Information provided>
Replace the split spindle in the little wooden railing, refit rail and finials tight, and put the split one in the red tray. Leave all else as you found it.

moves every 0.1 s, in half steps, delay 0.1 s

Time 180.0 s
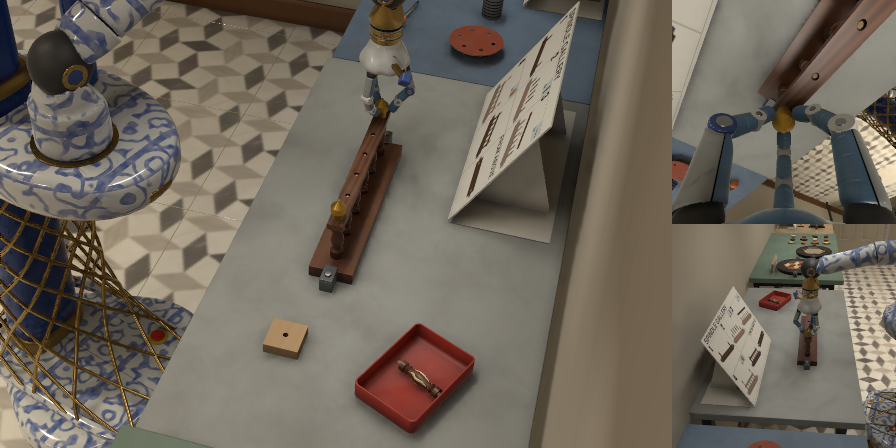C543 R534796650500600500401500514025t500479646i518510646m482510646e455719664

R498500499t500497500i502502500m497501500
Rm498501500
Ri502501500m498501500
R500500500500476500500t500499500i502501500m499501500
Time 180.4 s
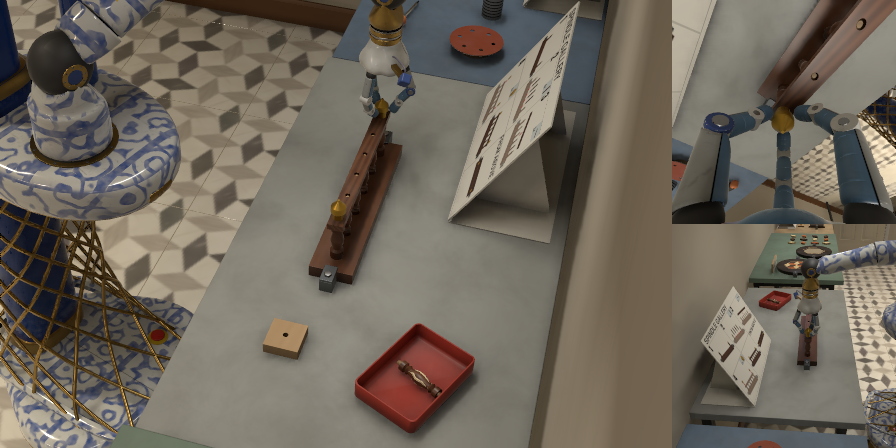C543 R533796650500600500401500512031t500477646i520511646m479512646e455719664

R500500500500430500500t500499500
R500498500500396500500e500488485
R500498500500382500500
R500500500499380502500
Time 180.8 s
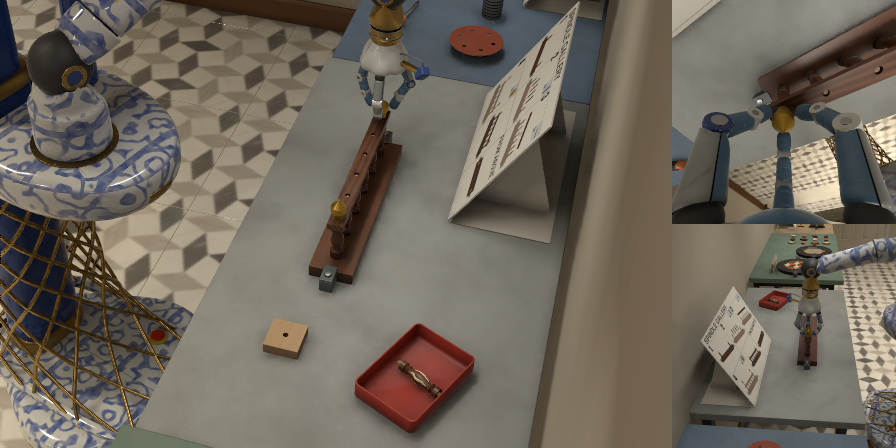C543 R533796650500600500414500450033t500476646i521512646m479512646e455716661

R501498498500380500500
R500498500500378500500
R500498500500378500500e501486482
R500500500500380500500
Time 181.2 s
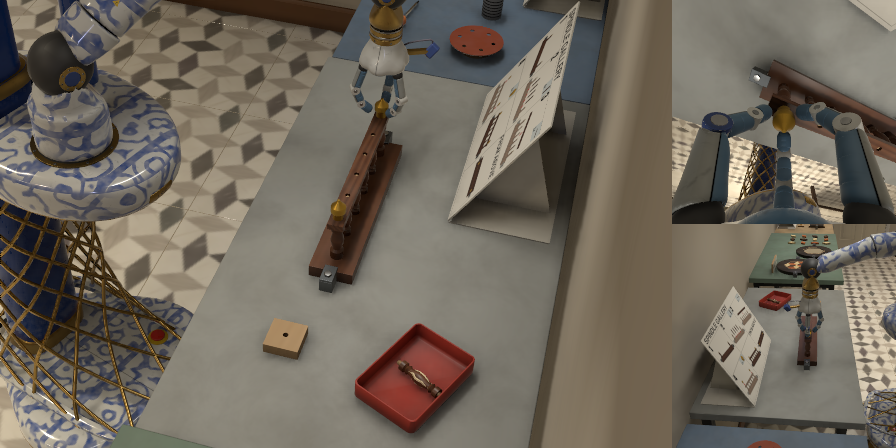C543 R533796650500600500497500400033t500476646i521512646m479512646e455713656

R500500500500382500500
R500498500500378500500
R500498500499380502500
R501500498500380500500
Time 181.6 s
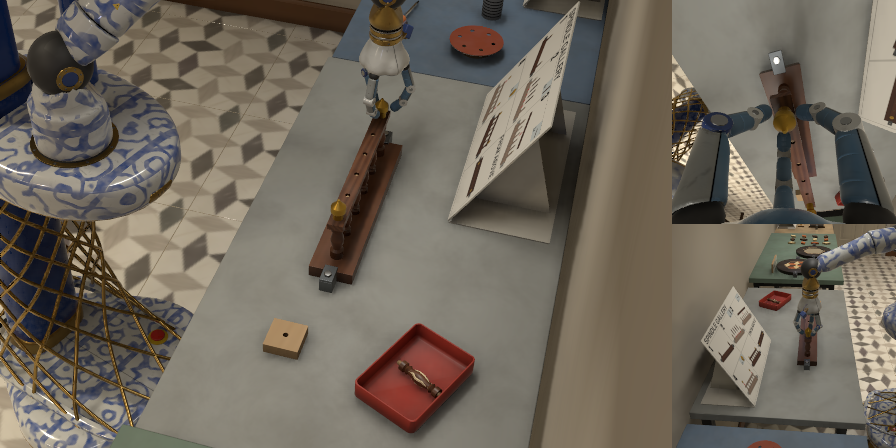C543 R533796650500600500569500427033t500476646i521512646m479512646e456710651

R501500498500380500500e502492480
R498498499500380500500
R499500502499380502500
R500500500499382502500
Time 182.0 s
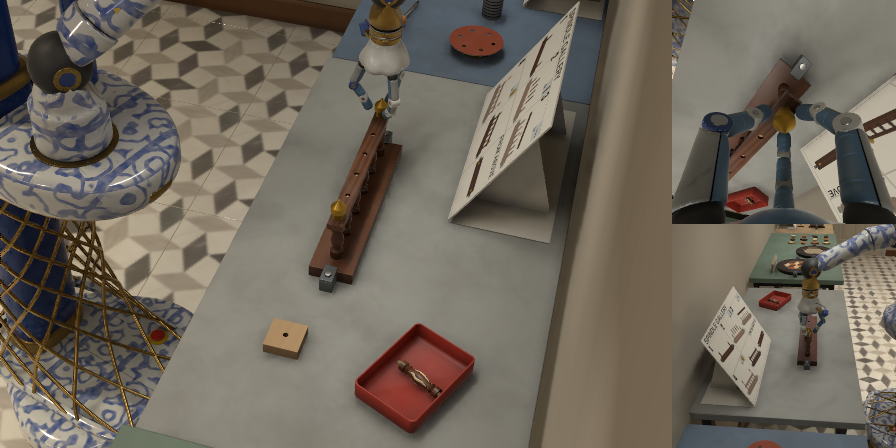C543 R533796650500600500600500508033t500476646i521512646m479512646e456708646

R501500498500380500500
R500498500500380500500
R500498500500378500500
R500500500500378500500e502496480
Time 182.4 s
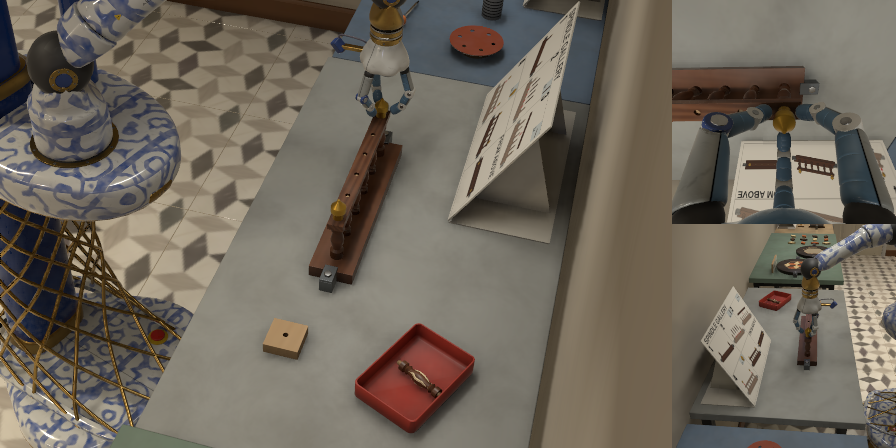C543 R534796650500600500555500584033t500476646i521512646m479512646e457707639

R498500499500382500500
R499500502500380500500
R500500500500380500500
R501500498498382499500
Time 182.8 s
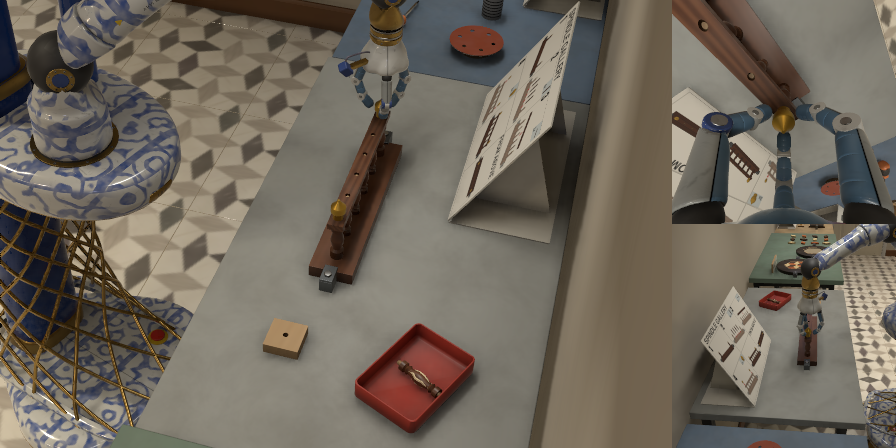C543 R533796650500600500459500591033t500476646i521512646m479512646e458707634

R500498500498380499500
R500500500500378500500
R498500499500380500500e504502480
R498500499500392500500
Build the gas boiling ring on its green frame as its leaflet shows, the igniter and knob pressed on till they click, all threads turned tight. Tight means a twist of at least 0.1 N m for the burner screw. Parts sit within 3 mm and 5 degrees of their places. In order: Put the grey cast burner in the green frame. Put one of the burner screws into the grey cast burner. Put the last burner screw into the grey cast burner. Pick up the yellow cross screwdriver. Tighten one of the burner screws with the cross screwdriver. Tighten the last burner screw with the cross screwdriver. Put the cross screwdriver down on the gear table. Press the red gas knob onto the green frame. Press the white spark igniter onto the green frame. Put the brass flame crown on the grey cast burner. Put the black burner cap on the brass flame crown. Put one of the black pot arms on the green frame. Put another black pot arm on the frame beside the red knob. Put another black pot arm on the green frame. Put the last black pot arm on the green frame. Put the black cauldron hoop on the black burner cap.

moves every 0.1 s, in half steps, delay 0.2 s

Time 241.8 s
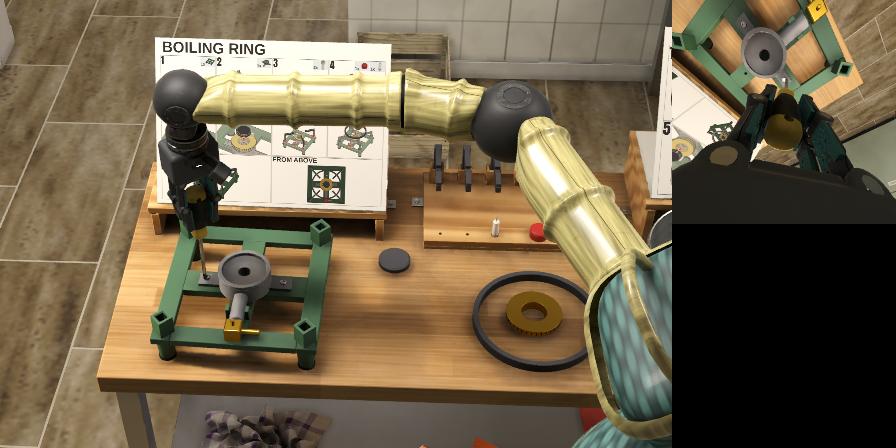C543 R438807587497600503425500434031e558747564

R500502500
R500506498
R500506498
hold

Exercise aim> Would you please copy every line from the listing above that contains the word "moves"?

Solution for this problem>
moves every 0.1 s, in half steps, delay 0.1 s
moves every 0.1 s, in half steps, delay 0.2 s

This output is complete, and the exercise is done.